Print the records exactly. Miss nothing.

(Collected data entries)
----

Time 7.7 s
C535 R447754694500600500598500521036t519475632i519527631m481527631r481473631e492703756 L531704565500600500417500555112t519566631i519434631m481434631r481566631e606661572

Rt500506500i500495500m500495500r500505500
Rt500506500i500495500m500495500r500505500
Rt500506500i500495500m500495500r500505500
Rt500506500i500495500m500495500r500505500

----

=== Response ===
Time 7.7 s
C535 R447754694500600500598500521036t519475632i519527631m481527631r481473631e492703756 L531704565500600500417500555112t519566631i519434631m481434631r481566631e606661572

Rt500506500i500495500m500495500r500505500
Rt500506500i500495500m500495500r500505500
Rt500506500i500495500m500495500r500505500
Rt500506500i500495500m500495500r500505500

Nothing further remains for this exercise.